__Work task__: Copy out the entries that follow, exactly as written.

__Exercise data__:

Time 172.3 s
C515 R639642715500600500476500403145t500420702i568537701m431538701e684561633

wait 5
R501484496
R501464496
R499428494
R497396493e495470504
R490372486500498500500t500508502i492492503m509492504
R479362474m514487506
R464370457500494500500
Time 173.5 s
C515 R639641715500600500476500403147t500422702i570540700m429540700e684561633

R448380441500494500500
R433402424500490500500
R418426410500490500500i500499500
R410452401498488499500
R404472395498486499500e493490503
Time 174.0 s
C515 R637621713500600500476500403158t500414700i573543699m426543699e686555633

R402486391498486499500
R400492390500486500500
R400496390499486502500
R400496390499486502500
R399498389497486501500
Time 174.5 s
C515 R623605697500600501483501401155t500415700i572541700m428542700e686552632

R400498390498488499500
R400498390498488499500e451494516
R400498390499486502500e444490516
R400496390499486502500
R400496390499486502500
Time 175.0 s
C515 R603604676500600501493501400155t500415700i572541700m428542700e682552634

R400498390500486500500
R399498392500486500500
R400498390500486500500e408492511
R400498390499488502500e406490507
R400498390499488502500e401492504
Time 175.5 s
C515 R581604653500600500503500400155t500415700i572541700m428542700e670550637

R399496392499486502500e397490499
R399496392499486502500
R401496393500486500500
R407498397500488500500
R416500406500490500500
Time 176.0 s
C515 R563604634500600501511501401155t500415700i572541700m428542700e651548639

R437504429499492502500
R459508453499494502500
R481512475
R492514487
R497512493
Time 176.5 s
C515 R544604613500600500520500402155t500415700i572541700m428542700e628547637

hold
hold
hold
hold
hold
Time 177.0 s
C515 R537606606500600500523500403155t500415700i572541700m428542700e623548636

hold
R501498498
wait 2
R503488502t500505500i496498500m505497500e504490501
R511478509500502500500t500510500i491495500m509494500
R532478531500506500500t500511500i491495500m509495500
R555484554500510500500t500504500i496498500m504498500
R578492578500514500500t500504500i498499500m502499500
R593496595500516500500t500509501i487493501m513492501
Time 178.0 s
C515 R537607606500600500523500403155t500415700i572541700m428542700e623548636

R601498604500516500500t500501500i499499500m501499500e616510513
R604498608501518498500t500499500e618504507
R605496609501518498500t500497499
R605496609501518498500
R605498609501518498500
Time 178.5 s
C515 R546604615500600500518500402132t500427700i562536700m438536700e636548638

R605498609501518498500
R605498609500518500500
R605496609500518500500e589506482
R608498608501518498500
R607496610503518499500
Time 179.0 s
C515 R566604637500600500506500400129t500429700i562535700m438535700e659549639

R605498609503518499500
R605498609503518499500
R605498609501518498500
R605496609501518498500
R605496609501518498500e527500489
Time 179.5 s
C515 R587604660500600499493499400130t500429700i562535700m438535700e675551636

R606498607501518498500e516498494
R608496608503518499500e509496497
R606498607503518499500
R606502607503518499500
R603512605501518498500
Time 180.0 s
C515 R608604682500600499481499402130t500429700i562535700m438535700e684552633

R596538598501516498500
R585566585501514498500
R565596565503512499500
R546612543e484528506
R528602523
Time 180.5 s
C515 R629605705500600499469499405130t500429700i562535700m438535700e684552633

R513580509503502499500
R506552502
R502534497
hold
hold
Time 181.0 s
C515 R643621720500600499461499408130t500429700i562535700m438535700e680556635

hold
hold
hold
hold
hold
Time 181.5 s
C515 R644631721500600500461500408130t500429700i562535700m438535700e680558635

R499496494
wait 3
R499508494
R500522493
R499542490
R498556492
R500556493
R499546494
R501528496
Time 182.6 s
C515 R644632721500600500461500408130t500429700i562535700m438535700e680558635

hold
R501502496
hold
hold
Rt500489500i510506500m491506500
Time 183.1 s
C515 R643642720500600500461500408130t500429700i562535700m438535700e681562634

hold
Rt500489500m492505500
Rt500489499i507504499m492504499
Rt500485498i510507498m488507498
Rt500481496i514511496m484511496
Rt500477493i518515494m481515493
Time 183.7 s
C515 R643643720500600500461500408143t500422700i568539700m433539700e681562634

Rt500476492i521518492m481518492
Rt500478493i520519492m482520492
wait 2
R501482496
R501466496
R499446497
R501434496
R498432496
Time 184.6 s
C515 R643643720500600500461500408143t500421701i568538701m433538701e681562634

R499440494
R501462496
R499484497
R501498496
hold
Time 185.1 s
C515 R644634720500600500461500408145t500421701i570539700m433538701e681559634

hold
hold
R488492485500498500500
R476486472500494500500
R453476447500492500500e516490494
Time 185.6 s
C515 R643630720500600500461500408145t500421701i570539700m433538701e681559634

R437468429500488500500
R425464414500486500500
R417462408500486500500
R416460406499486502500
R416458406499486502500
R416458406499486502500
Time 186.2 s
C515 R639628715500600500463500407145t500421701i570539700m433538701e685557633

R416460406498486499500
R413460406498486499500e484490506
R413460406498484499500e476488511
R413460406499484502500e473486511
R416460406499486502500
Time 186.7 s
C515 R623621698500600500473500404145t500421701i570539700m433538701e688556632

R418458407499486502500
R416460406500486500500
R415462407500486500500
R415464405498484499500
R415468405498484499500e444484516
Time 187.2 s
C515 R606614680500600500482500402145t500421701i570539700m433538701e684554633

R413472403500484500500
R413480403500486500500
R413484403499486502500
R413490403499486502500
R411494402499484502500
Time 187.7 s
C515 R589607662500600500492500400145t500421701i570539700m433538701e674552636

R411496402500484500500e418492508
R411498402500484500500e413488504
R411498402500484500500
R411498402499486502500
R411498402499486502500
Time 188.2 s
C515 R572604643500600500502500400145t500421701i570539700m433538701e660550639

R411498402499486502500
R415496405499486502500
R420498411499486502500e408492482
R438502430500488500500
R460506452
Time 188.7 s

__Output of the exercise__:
Time 172.3 s
C515 R639642715500600500476500403145t500420702i568537701m431538701e684561633

wait 5
R501484496
R501464496
R499428494
R497396493e495470504
R490372486500498500500t500508502i492492503m509492504
R479362474m514487506
R464370457500494500500
Time 173.5 s
C515 R639641715500600500476500403147t500422702i570540700m429540700e684561633

R448380441500494500500
R433402424500490500500
R418426410500490500500i500499500
R410452401498488499500
R404472395498486499500e493490503
Time 174.0 s
C515 R637621713500600500476500403158t500414700i573543699m426543699e686555633

R402486391498486499500
R400492390500486500500
R400496390499486502500
R400496390499486502500
R399498389497486501500
Time 174.5 s
C515 R623605697500600501483501401155t500415700i572541700m428542700e686552632

R400498390498488499500
R400498390498488499500e451494516
R400498390499486502500e444490516
R400496390499486502500
R400496390499486502500
Time 175.0 s
C515 R603604676500600501493501400155t500415700i572541700m428542700e682552634

R400498390500486500500
R399498392500486500500
R400498390500486500500e408492511
R400498390499488502500e406490507
R400498390499488502500e401492504
Time 175.5 s
C515 R581604653500600500503500400155t500415700i572541700m428542700e670550637

R399496392499486502500e397490499
R399496392499486502500
R401496393500486500500
R407498397500488500500
R416500406500490500500
Time 176.0 s
C515 R563604634500600501511501401155t500415700i572541700m428542700e651548639

R437504429499492502500
R459508453499494502500
R481512475
R492514487
R497512493
Time 176.5 s
C515 R544604613500600500520500402155t500415700i572541700m428542700e628547637

hold
hold
hold
hold
hold
Time 177.0 s
C515 R537606606500600500523500403155t500415700i572541700m428542700e623548636

hold
R501498498
wait 2
R503488502t500505500i496498500m505497500e504490501
R511478509500502500500t500510500i491495500m509494500
R532478531500506500500t500511500i491495500m509495500
R555484554500510500500t500504500i496498500m504498500
R578492578500514500500t500504500i498499500m502499500
R593496595500516500500t500509501i487493501m513492501
Time 178.0 s
C515 R537607606500600500523500403155t500415700i572541700m428542700e623548636

R601498604500516500500t500501500i499499500m501499500e616510513
R604498608501518498500t500499500e618504507
R605496609501518498500t500497499
R605496609501518498500
R605498609501518498500
Time 178.5 s
C515 R546604615500600500518500402132t500427700i562536700m438536700e636548638

R605498609501518498500
R605498609500518500500
R605496609500518500500e589506482
R608498608501518498500
R607496610503518499500
Time 179.0 s
C515 R566604637500600500506500400129t500429700i562535700m438535700e659549639

R605498609503518499500
R605498609503518499500
R605498609501518498500
R605496609501518498500
R605496609501518498500e527500489
Time 179.5 s
C515 R587604660500600499493499400130t500429700i562535700m438535700e675551636

R606498607501518498500e516498494
R608496608503518499500e509496497
R606498607503518499500
R606502607503518499500
R603512605501518498500
Time 180.0 s
C515 R608604682500600499481499402130t500429700i562535700m438535700e684552633

R596538598501516498500
R585566585501514498500
R565596565503512499500
R546612543e484528506
R528602523
Time 180.5 s
C515 R629605705500600499469499405130t500429700i562535700m438535700e684552633

R513580509503502499500
R506552502
R502534497
hold
hold
Time 181.0 s
C515 R643621720500600499461499408130t500429700i562535700m438535700e680556635

hold
hold
hold
hold
hold
Time 181.5 s
C515 R644631721500600500461500408130t500429700i562535700m438535700e680558635

R499496494
wait 3
R499508494
R500522493
R499542490
R498556492
R500556493
R499546494
R501528496
Time 182.6 s
C515 R644632721500600500461500408130t500429700i562535700m438535700e680558635

hold
R501502496
hold
hold
Rt500489500i510506500m491506500
Time 183.1 s
C515 R643642720500600500461500408130t500429700i562535700m438535700e681562634

hold
Rt500489500m492505500
Rt500489499i507504499m492504499
Rt500485498i510507498m488507498
Rt500481496i514511496m484511496
Rt500477493i518515494m481515493
Time 183.7 s
C515 R643643720500600500461500408143t500422700i568539700m433539700e681562634

Rt500476492i521518492m481518492
Rt500478493i520519492m482520492
wait 2
R501482496
R501466496
R499446497
R501434496
R498432496
Time 184.6 s
C515 R643643720500600500461500408143t500421701i568538701m433538701e681562634

R499440494
R501462496
R499484497
R501498496
hold
Time 185.1 s
C515 R644634720500600500461500408145t500421701i570539700m433538701e681559634

hold
hold
R488492485500498500500
R476486472500494500500
R453476447500492500500e516490494
Time 185.6 s
C515 R643630720500600500461500408145t500421701i570539700m433538701e681559634

R437468429500488500500
R425464414500486500500
R417462408500486500500
R416460406499486502500
R416458406499486502500
R416458406499486502500
Time 186.2 s
C515 R639628715500600500463500407145t500421701i570539700m433538701e685557633

R416460406498486499500
R413460406498486499500e484490506
R413460406498484499500e476488511
R413460406499484502500e473486511
R416460406499486502500
Time 186.7 s
C515 R623621698500600500473500404145t500421701i570539700m433538701e688556632

R418458407499486502500
R416460406500486500500
R415462407500486500500
R415464405498484499500
R415468405498484499500e444484516
Time 187.2 s
C515 R606614680500600500482500402145t500421701i570539700m433538701e684554633

R413472403500484500500
R413480403500486500500
R413484403499486502500
R413490403499486502500
R411494402499484502500
Time 187.7 s
C515 R589607662500600500492500400145t500421701i570539700m433538701e674552636

R411496402500484500500e418492508
R411498402500484500500e413488504
R411498402500484500500
R411498402499486502500
R411498402499486502500
Time 188.2 s
C515 R572604643500600500502500400145t500421701i570539700m433538701e660550639

R411498402499486502500
R415496405499486502500
R420498411499486502500e408492482
R438502430500488500500
R460506452
Time 188.7 s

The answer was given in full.